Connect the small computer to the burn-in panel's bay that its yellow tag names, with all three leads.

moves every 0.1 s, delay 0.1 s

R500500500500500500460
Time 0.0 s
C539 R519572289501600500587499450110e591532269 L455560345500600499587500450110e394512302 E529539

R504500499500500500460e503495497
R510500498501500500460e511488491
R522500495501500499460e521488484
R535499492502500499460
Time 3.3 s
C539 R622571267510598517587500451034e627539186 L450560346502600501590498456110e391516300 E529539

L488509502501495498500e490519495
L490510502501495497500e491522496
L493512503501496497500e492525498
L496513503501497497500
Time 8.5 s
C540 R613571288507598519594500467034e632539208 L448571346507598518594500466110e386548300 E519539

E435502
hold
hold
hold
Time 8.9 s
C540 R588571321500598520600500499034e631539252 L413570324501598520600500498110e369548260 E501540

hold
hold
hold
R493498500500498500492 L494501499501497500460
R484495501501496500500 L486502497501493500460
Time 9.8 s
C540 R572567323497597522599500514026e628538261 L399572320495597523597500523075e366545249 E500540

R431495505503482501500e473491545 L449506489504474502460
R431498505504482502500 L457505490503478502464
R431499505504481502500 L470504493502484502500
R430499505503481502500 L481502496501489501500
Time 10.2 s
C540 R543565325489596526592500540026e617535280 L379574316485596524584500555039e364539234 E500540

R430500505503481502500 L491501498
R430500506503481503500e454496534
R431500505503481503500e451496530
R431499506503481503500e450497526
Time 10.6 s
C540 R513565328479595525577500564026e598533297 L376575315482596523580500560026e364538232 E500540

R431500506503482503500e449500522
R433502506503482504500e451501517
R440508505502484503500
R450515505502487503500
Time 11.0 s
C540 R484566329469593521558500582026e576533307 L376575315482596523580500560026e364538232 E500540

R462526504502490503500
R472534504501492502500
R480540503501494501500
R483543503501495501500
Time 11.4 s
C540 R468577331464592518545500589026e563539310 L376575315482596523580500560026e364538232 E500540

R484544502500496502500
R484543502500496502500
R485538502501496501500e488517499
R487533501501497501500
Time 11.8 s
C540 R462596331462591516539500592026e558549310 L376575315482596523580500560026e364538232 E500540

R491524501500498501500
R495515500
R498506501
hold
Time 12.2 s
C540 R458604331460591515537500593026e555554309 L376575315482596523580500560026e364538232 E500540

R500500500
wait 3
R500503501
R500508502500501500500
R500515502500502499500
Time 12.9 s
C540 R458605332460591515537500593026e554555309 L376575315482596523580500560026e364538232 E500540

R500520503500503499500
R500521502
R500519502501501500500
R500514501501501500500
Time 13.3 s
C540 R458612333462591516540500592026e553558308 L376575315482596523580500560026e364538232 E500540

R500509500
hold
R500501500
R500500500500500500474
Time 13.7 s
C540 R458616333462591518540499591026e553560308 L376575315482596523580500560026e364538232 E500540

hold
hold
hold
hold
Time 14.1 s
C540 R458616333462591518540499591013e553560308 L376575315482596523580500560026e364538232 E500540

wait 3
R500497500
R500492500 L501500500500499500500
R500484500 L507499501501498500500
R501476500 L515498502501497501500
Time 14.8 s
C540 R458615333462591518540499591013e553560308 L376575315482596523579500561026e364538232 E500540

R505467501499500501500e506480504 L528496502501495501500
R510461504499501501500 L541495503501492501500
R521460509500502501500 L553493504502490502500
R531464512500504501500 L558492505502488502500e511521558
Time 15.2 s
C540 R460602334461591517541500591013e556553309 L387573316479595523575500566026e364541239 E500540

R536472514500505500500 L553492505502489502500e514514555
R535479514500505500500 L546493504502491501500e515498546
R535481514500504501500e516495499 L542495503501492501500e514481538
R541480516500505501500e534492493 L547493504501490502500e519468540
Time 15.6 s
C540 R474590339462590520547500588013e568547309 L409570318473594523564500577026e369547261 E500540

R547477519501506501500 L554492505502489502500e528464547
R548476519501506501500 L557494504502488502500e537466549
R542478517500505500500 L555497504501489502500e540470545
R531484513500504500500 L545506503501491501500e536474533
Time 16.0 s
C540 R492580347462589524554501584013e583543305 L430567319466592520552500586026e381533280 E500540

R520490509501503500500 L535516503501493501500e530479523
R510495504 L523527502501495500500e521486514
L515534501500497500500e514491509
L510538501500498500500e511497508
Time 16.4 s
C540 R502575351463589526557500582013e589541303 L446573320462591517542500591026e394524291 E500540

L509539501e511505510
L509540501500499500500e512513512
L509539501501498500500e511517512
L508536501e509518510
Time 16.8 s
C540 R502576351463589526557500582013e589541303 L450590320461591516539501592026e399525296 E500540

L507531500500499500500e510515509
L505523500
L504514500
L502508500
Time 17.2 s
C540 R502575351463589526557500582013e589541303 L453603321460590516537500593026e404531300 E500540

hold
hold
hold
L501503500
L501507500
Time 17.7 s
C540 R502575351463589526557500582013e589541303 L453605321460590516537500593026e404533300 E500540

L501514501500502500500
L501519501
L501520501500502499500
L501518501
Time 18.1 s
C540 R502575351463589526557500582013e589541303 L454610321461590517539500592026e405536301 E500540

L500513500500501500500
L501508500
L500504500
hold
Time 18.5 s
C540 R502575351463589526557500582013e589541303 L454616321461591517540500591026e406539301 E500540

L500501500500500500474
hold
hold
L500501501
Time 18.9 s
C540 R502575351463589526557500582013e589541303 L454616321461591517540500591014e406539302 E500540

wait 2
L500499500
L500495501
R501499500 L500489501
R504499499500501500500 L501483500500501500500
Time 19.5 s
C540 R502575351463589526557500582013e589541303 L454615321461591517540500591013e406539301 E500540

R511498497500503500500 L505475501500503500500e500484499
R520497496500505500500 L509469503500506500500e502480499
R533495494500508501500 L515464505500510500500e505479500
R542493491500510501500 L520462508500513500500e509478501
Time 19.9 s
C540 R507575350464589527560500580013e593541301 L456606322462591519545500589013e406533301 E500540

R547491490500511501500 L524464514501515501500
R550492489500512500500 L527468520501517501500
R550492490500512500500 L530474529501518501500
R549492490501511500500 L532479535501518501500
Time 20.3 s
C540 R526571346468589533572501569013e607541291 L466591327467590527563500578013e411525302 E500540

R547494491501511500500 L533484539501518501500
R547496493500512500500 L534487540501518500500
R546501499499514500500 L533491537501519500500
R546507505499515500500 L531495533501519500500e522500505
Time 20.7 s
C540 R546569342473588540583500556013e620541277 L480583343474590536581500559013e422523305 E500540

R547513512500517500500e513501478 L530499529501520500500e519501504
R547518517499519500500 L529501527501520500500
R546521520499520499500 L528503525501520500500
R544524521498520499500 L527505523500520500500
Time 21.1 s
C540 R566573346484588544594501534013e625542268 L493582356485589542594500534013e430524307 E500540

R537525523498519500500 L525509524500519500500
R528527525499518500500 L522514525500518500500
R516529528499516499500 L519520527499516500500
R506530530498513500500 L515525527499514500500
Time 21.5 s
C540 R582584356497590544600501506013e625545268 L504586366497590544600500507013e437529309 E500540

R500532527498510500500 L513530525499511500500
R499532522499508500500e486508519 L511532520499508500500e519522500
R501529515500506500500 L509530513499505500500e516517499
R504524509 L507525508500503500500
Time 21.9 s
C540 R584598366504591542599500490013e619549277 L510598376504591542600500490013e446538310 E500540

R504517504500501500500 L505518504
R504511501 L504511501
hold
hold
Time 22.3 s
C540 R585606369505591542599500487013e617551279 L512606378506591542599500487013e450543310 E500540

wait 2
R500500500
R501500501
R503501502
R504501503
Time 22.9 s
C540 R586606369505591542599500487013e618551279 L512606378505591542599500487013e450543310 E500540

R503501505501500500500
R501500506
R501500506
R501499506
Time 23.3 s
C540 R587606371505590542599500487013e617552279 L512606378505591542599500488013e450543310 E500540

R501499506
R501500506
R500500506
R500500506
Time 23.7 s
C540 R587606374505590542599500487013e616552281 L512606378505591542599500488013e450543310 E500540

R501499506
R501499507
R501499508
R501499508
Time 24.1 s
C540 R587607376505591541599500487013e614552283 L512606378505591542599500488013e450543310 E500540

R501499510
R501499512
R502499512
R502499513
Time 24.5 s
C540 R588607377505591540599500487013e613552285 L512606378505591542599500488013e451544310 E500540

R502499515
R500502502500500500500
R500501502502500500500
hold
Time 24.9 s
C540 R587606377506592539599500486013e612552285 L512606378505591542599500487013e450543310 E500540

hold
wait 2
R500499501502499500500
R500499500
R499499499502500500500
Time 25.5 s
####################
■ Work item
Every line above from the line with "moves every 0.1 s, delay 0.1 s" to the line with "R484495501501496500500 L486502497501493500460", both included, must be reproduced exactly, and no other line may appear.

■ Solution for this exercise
moves every 0.1 s, delay 0.1 s

R500500500500500500460
Time 0.0 s
C539 R519572289501600500587499450110e591532269 L455560345500600499587500450110e394512302 E529539

R504500499500500500460e503495497
R510500498501500500460e511488491
R522500495501500499460e521488484
R535499492502500499460
Time 3.3 s
C539 R622571267510598517587500451034e627539186 L450560346502600501590498456110e391516300 E529539

L488509502501495498500e490519495
L490510502501495497500e491522496
L493512503501496497500e492525498
L496513503501497497500
Time 8.5 s
C540 R613571288507598519594500467034e632539208 L448571346507598518594500466110e386548300 E519539

E435502
hold
hold
hold
Time 8.9 s
C540 R588571321500598520600500499034e631539252 L413570324501598520600500498110e369548260 E501540

hold
hold
hold
R493498500500498500492 L494501499501497500460
R484495501501496500500 L486502497501493500460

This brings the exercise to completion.